Kiedy to Politka woli miotły od mężczyzn
Do trzech razy sztuka (a czemu nie mówi się 'do trzech razy miotła, garnek, ołówek, film, telewizja czy rysunek', hm?), byśmy mogli coś osiągnąć. Ta zasada mnie czasem dotyczy, w tym przypadku - przypadku odkrywania talentu jedynej prawdziwej polskiej najjaśniejszej artystki okresu dwudziestolecia, jak i całej historii kina - nie.
Pola, zwana miło i przyjemnie Politą (przypomniało mi się, jak swego czasu nazywałam moją przyjaciółkę podobnie; niestety - wówczas - nieświadome porównywanie jej do pani Negri nie podobało się) podoba mi się od "Carmen" (1918), przez "Bestię" (1917), a w "Hotelu Imperial" (1927) mnie zauroczyła. Dodatkowo stanowi obraz osoby, którą znam chyba najlepiej na świecie i wciąż poznaję - mnie samej.
Zanim wejdę w zachwyt nad świetnie zrealizowanym "Hotelem Imperial", opowiem coś o moim - ach, jakżeby inaczej, zmiennym podejściu do Politki. Tutaj pisze się świetna komedia, wręcz niedorzeczna, ale trudno, przywilej mych szesnastu lat :)
A więc, z początku patrzyłam na Politkę wzrokiem pełnym nienawiści (jaka ulga, że nie odwzajemniała! A miała pani Negri oczęta!), bowiem... ano i mnie przyszło 'zakochać się' w Rudolfie Valentino...
...i jego piękna maniera, subtelność w każdym calu, każdym ruchu, delikatnym uśmiechu, sposobie, jak delikatnie (głównie) traktował kobiety me serce roztopiła i rozchmurzyła mnie NIESAMOWICIE podczas tych ciężkich dni...!
Politka i Rudi byli podobno zaręczeni i mieli pobrać się wiosną roku 1927, lecz przedwczesna śmierć aktora przekreśliła wszystkie plany.
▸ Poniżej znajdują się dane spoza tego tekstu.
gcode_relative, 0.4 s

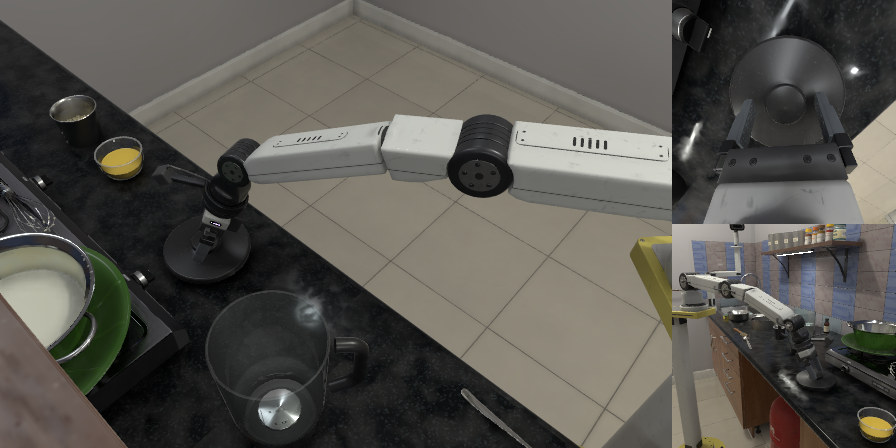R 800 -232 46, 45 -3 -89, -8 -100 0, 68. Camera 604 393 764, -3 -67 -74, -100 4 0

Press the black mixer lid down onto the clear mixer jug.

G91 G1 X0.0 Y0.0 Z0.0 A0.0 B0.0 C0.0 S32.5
Rodaczka była tak tym wstrząśnięta, że nie potrafiła wstać z łóżka i godzinami umiała - raz po angielsku, raz po francusku czy po polsku - nawoływać go i szlochać, szlochać i szlochać, i stękać we łzach, jaką to był jej wielką miłością... i że za żadnego mężczyznę już nie wyjdzie!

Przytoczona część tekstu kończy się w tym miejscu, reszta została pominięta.